Supreme Court and the Hon'ble Supreme Court has held in para 32 therein that

there is no formula that caters to all situations and, therefore, each case for Page |7

condonation of delay based on existence or absence of sufficient cause has to be

decided on its own facts. At this stage, we cannot but lament that it is only excuses,

and not explanations, that are more often accepted for condonation of long delays

to safeguard public interest from those hidden forces whose sole agenda is to

ensure that a meritorious claim does not reach the higher courts for adjudication.

It is clear from the averments made in the affidavit filed by the review

applicant that there is no explanation for inordinate delay for more than 7 (seven)
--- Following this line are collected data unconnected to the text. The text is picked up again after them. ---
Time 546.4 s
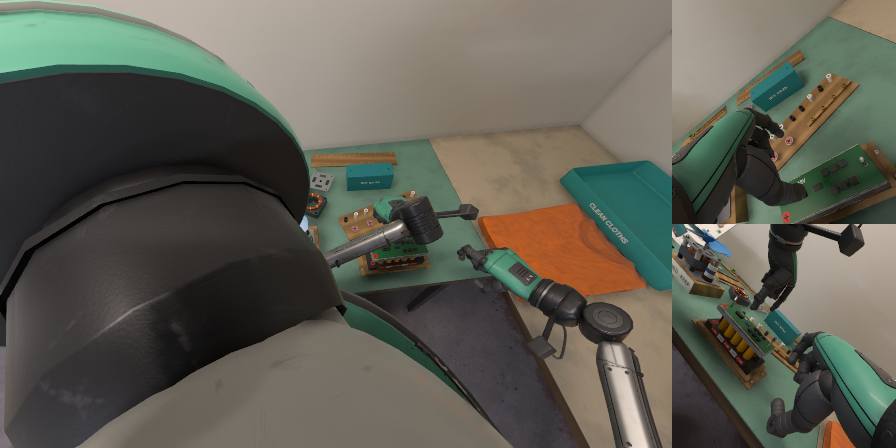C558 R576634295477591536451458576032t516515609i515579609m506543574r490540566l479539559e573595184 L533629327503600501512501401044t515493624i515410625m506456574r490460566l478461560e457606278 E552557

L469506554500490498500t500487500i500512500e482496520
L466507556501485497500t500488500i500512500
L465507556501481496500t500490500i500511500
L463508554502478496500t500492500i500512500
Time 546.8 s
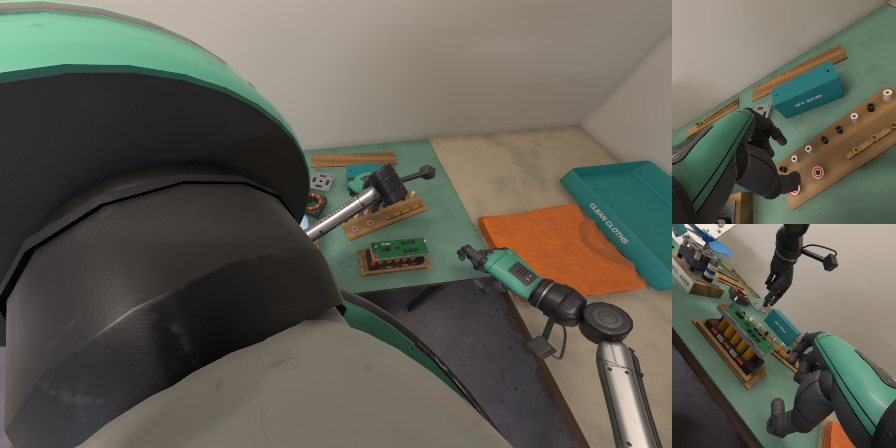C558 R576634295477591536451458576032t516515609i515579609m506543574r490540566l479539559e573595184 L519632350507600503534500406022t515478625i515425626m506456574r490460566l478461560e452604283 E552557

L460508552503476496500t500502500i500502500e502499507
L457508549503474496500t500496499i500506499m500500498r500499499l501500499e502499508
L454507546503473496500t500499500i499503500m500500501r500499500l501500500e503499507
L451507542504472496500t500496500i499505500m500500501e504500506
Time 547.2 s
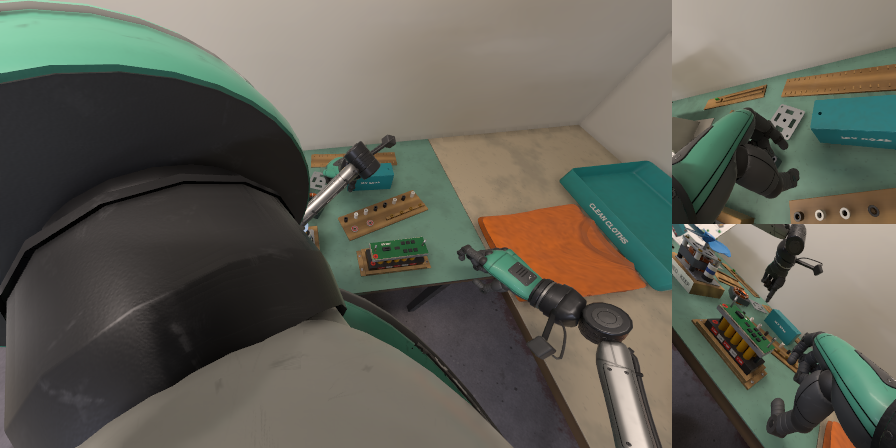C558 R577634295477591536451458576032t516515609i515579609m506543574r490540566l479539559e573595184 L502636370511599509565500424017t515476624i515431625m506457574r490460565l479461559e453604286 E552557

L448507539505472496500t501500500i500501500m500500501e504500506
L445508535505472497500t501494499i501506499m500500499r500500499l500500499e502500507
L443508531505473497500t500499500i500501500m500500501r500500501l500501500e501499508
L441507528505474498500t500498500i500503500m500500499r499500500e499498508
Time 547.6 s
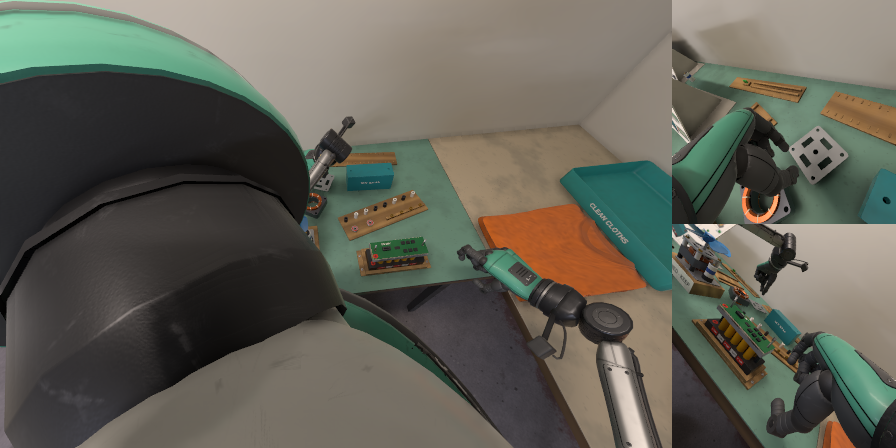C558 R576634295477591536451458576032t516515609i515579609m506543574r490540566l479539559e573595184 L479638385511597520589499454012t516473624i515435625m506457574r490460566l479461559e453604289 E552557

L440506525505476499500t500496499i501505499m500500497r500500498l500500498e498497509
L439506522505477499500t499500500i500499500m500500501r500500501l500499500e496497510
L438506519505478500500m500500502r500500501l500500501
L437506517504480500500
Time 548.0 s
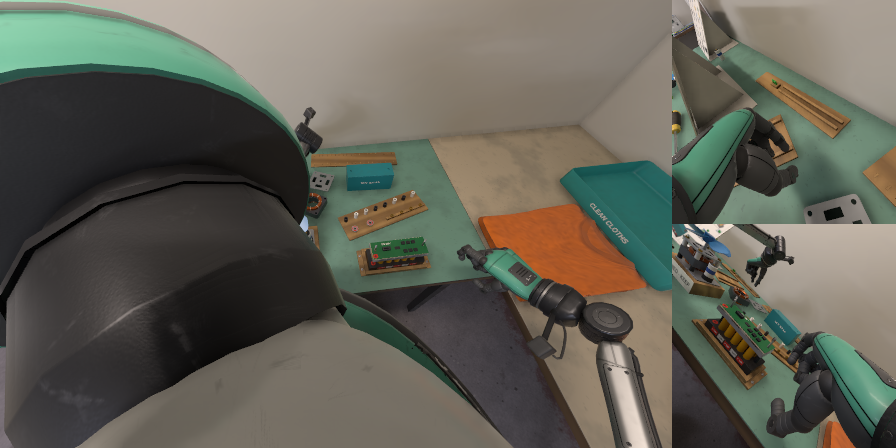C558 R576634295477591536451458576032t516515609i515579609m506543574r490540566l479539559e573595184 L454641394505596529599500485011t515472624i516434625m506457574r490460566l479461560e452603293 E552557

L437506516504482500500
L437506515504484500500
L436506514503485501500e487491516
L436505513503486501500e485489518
months i.e. from 29.12.2023 till 17.07.2024 in filing the review petition for

examining the issues involved in the present case though the review applicant was

aware of the fact that order had been passed by the Hon'ble High Court as well as

the Supreme Court.

So, considering the fact that the review applicant had already filed an

appeal before the Hon'ble Supreme Court and the same came to be dismissed and

also filed review application, that dismissed by the Hon'ble Supreme Court.

In these circumstances, the present application has been filed to

condone the delay of 635 (six hundred thirty-five) days without satisfactory

explanation for condoning the delay in filing the review application. On such

circumstances, this Court is not satisfied with the reasons/explanations for

entertaining the said application and there is no merits in the contention of the

learned Additional Advocate General for allowing the said application.

At this juncture, the learned Additional Advocate General made a

request before this Court that the final order passed in the writ petition will not be

a precedent in the future cases.

Page |8

In fine, the application, MC (Review.Pet.) No. 10 of 2024 is rejected

and consequently, the Review. Pet. bearing CIS Filing No.1439/2024 is closed.